母親那會兒才三十來歲,可流行頭巾了。那種頭巾是四四方方的,很大。用棉線織的。有各種各樣的顏色,各種各樣的花型。
原來冬天很冷,婦女都不戴帽子,都是圍上一個棉頭巾兒就出去串門兒了。母親到了賣頭巾的攤位前精心的挑選,終於選了一個淡紫色底有一點暗紅色和黃色的小花娥頭,戴到頭上很襯膚色,也很好看。
母親過年就買了一個條頭巾,然後做了一條褲子。她說自己穿不穿無所謂,小孩子要穿新衣服。母親給我和弟弟把衣裳從頭到腳都買了。
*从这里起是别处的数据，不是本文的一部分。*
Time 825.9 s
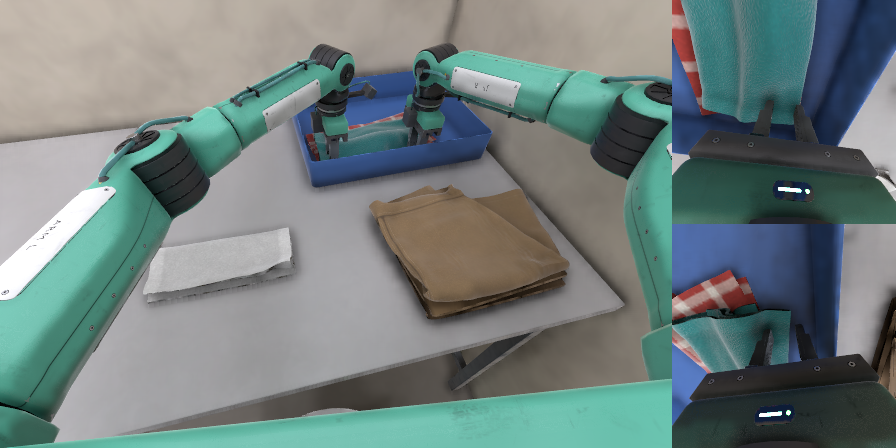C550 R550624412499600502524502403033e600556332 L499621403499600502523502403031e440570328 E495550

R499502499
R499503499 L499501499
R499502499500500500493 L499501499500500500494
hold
母親心也很俊,說女孩子要買頭花。給我挑了兩朵特別漂亮的小紅花。戴到頭上試了一下說過年戴上。
集市上到了中午十二點多,人越來越多。到了小吃一條街,那兒有賣油糕的,有賣涼粉兒的,有賣甑糕的,還有賣餄烙的,也有賣肉夾饃的。
原來農村小吃已經很豐富了。逛了一圈餓了,我和父母坐下來,吃上幾個油糕,那會兒的集市上吃油糕都是排隊。根本炸不過來。
一個油糕幾分錢,而且炸的很好,裡邊兒是芝麻,白糖和紅糖餡兒的。外皮剛炸出來酥脆酥脆的。一人吃兩到三個油糕幾乎就飽了。
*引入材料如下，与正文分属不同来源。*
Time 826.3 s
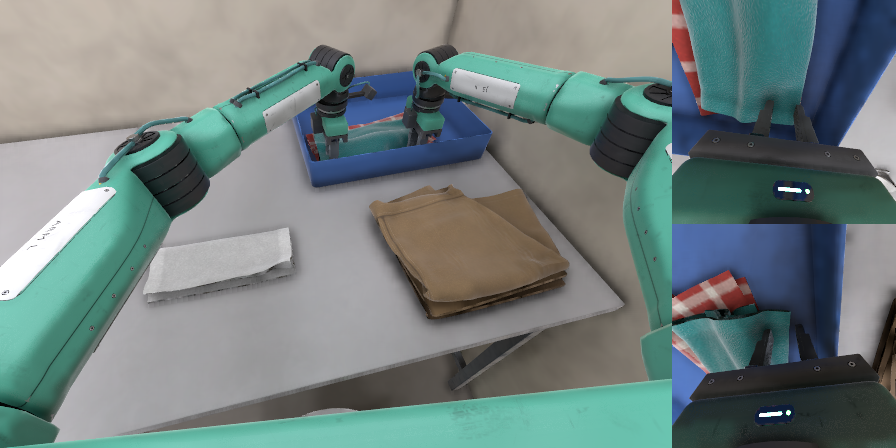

父親喜歡吃肉夾饃,原來肉夾饃也是一幾毛錢一個,父親就要上一個肉夾饃,一碗餄餎飽了。父親平時也捨不得吃上這一口,只能到趕大集的時候看見這麼豐盛的食物。才給自己開一次葷。
那時候,家裡婆和爺爺都去世了。只剩下外爺還在,我們去趕大集的時候會路過外爺家門口。母親說等會兒買完東西給外爺帶上一份甑糕。